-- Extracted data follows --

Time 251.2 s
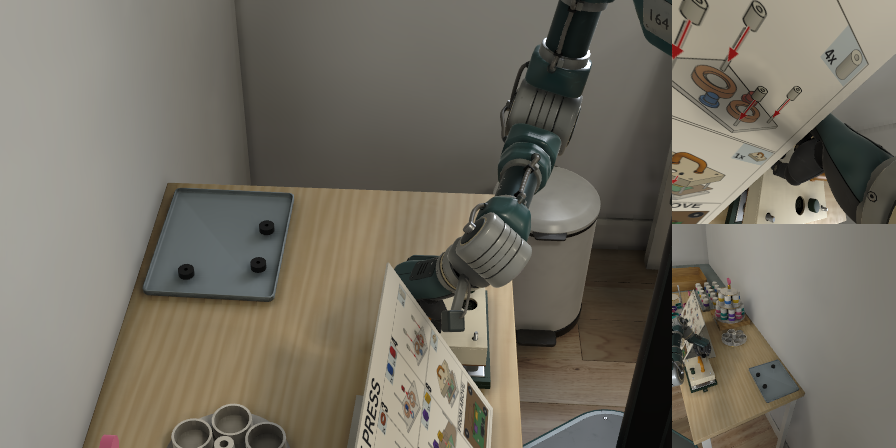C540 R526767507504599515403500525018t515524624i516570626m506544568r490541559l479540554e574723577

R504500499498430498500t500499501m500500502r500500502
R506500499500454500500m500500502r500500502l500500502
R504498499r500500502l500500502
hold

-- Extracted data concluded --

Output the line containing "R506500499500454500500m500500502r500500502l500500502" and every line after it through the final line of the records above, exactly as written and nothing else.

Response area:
R506500499500454500500m500500502r500500502l500500502
R504498499r500500502l500500502
hold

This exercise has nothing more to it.